読んでみた

親不孝介護〜距離を取るからうまくいく

山中浩之、川内潤著/日経BP/税込み1760円

 自分で何でも親の面倒をみようとする「親孝行の呪い」から逃れることで、共に穏やかに過ごせる——。実母の遠距離介護の経験からこうした思いを実感した編集者の山中氏とアドバイス役の介護のプロ、川内氏が対談も交え「親との距離を取るからうまくいく」理由を解説している。

 在宅介護ができないのを負い目に感じると、お金をかけてハード面が優れた老人ホームを選んでしまいがち。しかし、スタッフの質や親が求めているものと合っているかが重要だという。介護は「親」の役を降りた個人の幸せをどう守るかであって「親孝行」とは関係ない、と言い切る。

 優秀なビジネスパーソンほど、介護に失敗し離職しやすいという。
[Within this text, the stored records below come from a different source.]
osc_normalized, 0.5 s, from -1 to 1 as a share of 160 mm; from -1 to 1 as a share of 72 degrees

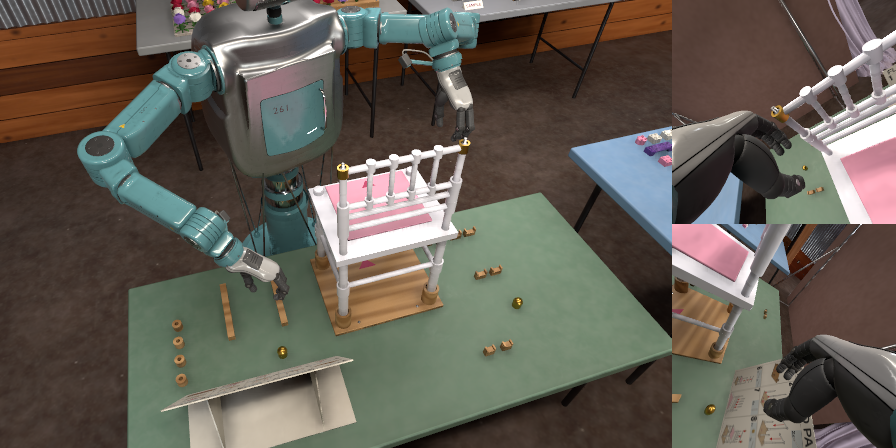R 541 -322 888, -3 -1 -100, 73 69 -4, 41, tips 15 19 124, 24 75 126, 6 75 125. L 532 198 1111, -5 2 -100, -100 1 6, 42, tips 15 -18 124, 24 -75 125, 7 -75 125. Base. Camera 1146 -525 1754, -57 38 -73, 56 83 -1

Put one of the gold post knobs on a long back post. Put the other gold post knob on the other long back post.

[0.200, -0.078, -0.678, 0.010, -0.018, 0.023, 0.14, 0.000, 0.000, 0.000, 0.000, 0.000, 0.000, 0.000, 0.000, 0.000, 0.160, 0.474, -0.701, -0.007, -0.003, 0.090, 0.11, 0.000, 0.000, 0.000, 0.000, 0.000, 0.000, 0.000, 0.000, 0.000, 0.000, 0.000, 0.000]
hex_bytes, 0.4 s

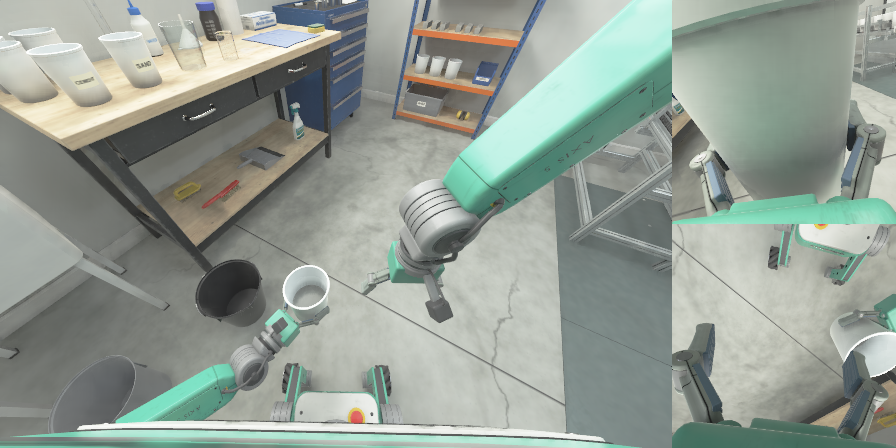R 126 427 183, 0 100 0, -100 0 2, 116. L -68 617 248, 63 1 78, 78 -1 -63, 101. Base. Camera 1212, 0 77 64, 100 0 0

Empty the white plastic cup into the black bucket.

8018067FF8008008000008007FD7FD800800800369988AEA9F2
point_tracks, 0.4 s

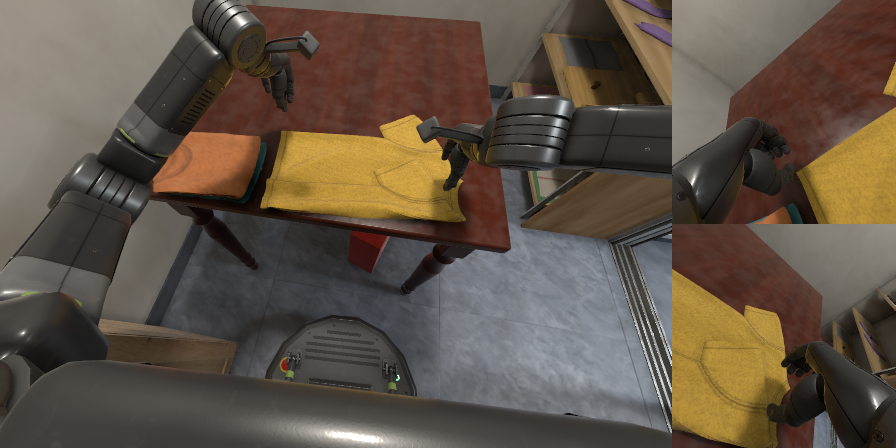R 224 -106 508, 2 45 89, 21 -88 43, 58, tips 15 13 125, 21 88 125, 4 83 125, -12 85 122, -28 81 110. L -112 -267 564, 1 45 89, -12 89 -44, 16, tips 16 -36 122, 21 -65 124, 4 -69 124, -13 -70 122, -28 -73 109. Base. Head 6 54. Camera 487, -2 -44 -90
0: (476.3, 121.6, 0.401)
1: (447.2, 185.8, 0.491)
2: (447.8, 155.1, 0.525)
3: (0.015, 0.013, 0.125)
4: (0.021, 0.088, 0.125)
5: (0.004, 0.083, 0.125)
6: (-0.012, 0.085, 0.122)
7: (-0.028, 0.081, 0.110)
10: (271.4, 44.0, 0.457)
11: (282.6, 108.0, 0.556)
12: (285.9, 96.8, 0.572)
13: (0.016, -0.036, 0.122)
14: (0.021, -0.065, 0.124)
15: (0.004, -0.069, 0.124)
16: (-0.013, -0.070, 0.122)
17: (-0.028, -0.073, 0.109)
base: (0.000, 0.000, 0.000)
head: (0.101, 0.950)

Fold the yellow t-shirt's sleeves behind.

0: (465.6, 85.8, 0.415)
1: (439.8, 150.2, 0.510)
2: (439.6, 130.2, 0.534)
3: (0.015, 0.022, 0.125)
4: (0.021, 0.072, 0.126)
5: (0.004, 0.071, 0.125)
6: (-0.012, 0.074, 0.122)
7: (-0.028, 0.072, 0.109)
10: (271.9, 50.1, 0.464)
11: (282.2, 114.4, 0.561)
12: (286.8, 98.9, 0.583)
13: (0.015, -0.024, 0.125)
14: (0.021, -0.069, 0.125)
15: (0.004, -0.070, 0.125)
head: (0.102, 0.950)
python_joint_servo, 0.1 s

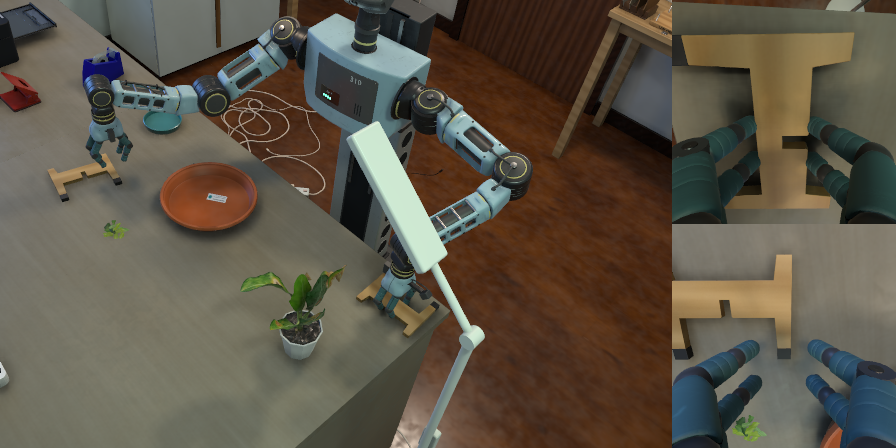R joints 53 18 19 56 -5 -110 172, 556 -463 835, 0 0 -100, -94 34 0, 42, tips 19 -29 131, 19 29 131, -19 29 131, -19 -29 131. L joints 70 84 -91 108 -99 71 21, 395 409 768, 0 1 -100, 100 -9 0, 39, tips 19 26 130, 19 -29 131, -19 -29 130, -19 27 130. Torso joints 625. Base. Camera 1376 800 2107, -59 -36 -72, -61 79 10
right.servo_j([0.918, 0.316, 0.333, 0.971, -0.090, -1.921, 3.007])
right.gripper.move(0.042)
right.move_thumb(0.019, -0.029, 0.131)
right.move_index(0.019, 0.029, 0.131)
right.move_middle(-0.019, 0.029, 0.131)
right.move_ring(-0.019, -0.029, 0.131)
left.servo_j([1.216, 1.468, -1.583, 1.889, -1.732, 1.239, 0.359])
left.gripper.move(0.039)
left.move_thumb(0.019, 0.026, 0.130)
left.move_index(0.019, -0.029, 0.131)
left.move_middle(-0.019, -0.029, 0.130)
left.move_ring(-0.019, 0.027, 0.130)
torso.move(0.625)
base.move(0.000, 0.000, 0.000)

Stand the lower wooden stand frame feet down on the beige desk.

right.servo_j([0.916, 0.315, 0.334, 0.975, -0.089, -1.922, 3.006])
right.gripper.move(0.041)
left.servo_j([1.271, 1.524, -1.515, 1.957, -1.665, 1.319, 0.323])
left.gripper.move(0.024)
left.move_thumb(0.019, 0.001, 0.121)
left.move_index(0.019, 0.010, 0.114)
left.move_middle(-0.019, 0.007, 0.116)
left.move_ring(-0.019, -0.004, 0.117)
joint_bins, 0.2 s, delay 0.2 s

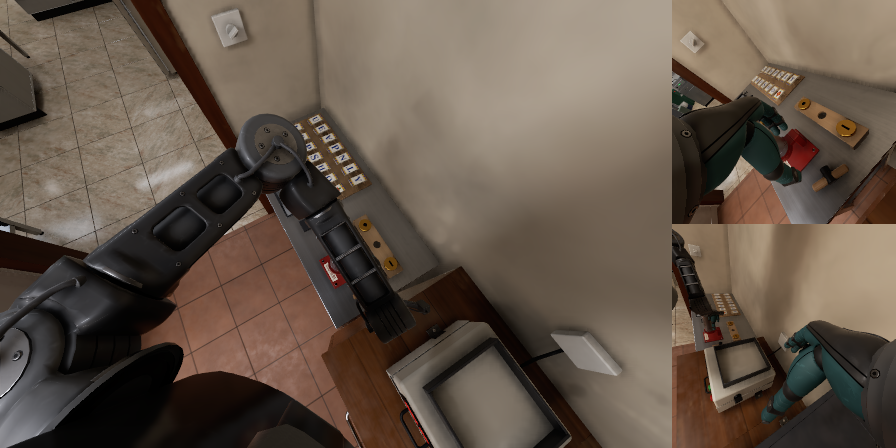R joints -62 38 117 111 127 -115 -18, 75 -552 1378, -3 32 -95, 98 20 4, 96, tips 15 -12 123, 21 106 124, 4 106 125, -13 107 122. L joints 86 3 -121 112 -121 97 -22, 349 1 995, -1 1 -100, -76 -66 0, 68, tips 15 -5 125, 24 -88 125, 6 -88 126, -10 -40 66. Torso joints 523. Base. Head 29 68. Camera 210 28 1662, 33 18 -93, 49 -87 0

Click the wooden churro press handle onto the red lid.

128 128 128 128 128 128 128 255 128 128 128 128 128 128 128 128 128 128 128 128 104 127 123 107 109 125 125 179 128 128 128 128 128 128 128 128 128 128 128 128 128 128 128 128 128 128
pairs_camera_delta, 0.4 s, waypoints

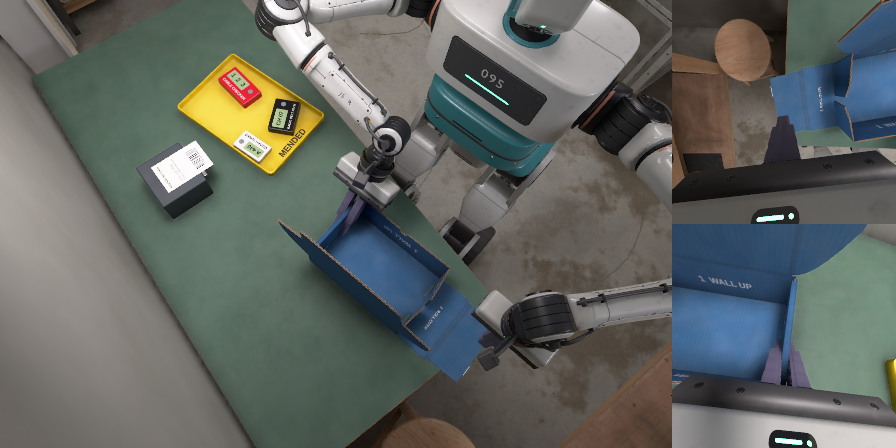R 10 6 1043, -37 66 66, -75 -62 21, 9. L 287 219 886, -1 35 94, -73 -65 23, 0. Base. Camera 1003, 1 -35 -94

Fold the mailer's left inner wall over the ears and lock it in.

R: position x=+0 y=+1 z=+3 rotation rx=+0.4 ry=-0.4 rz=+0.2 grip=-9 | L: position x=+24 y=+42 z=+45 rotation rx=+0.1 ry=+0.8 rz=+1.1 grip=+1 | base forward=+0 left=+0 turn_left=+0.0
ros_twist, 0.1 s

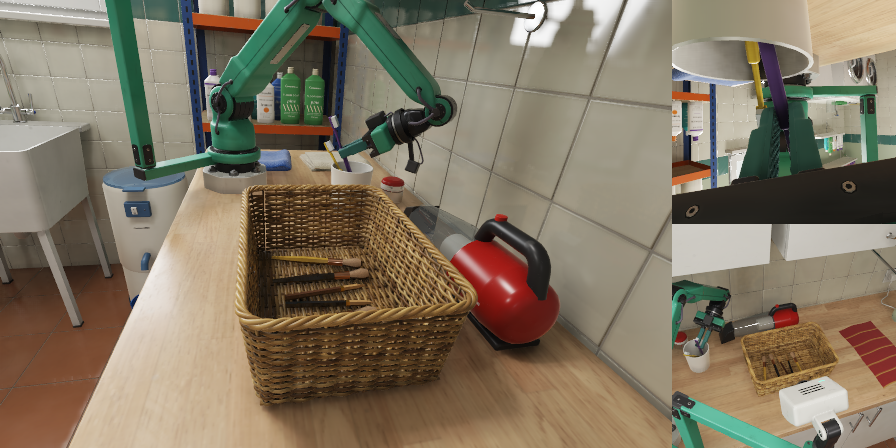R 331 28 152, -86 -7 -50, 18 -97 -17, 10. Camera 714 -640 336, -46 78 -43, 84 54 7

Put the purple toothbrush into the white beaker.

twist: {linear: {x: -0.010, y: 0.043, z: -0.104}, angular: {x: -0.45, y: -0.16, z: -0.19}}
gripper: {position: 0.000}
成果主義という価値観に染まっていて、努力と結果が一致しない介護に疲れ切ってしまうからだ。介護で燃え尽きないよう、企業は社員に対し「介護の実務を支援してはいけない」と忠告する。

 有能な人はSOSを発信したがらない。が、介護は自ら救いを求めないと誰も助けてくれない仕組みであることも強調している。